An ancient infection with a modern menace. It is learning to survive our last antibiotic, and it is winning ground.
Gonorrhoea has been with us a very long time. The Greek physician Galen named it in the second century, from words meaning flow of seed, having decided the discharge was leaking semen. He was wrong about the fluid but the name stuck for nearly two thousand years, which tells you something about how long we have been failing to get rid of this one. The old nickname, the clap, is older than any reliable explanation for it.

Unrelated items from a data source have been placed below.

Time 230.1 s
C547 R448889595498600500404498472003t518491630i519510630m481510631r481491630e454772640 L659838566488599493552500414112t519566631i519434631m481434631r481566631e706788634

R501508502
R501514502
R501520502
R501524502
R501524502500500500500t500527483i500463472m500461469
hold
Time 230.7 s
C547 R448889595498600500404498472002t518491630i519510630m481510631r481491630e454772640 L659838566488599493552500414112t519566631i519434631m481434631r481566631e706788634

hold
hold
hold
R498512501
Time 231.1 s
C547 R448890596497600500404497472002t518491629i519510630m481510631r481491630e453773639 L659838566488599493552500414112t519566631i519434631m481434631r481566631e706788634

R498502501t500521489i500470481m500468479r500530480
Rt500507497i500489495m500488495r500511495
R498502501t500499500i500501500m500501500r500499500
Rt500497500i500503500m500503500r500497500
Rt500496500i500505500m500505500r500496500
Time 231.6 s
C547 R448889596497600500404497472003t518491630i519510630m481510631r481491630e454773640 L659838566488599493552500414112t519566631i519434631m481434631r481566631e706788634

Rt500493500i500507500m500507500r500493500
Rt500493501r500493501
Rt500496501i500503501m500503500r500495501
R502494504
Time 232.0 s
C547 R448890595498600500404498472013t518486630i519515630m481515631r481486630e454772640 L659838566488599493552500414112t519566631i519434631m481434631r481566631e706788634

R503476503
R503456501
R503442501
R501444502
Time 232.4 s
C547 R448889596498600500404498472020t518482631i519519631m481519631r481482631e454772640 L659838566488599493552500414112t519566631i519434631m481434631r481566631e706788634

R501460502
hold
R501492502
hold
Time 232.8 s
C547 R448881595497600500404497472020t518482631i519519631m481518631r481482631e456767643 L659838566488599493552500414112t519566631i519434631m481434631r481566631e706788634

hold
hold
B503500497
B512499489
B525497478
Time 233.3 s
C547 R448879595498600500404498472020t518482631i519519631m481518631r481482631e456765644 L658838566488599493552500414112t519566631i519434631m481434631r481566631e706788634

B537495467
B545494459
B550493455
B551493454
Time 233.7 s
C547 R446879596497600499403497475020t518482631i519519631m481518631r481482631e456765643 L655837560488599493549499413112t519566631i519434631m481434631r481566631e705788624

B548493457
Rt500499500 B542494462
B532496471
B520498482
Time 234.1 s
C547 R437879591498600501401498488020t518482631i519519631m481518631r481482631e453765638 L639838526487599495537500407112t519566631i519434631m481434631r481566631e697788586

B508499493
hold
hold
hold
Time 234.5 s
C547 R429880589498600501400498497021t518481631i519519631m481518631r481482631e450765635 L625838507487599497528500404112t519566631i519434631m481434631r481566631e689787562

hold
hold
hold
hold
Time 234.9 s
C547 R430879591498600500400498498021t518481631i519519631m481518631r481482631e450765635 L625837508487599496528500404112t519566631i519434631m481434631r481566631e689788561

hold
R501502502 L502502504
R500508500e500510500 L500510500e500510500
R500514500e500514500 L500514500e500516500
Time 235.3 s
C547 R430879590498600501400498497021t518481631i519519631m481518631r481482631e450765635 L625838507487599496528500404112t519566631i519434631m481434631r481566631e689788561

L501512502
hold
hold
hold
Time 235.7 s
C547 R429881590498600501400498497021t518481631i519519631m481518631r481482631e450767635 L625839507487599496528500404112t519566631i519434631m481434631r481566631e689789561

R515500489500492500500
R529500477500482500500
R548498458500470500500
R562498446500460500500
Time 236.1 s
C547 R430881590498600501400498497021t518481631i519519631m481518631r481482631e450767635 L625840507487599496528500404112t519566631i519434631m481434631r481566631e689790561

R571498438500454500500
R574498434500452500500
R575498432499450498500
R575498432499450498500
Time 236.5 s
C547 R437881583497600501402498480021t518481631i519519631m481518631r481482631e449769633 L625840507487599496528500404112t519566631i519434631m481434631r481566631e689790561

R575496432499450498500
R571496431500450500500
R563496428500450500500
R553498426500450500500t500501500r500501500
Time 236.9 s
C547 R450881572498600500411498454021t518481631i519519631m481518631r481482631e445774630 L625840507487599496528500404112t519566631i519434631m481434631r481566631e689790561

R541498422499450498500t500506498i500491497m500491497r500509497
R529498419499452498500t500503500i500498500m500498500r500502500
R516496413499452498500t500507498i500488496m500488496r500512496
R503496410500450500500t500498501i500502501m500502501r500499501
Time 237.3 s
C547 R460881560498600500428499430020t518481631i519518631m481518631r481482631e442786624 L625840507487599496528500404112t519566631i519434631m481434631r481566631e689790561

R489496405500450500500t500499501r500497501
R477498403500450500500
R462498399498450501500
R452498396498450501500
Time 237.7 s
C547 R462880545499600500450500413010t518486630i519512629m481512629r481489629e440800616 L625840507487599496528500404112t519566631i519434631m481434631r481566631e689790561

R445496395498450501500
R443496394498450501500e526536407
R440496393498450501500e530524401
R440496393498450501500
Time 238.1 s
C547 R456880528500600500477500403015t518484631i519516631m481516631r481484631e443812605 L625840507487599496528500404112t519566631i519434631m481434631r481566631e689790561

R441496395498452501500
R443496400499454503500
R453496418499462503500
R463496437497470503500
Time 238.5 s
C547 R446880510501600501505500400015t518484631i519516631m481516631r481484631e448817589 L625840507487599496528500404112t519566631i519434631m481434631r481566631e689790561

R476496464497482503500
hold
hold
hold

For most of the twentieth century gonorrhoea was an inconvenience you cured with penicillin. That era is ending. The bacterium has shrugged off one antibiotic after another, and it is now treated with a single injection that is close to the last reliable option we have. The World Health Organisation has warned openly about untreatable gonorrhoea, and cases of so-called super-gonorrhoea, resistant to the front-line treatment, keep appearing. This is why gonorrhoea, unlike some infections, gets a test of cure: a repeat test after treatment to prove the drug actually worked. We are, in effect, checking whether we still have the upper hand.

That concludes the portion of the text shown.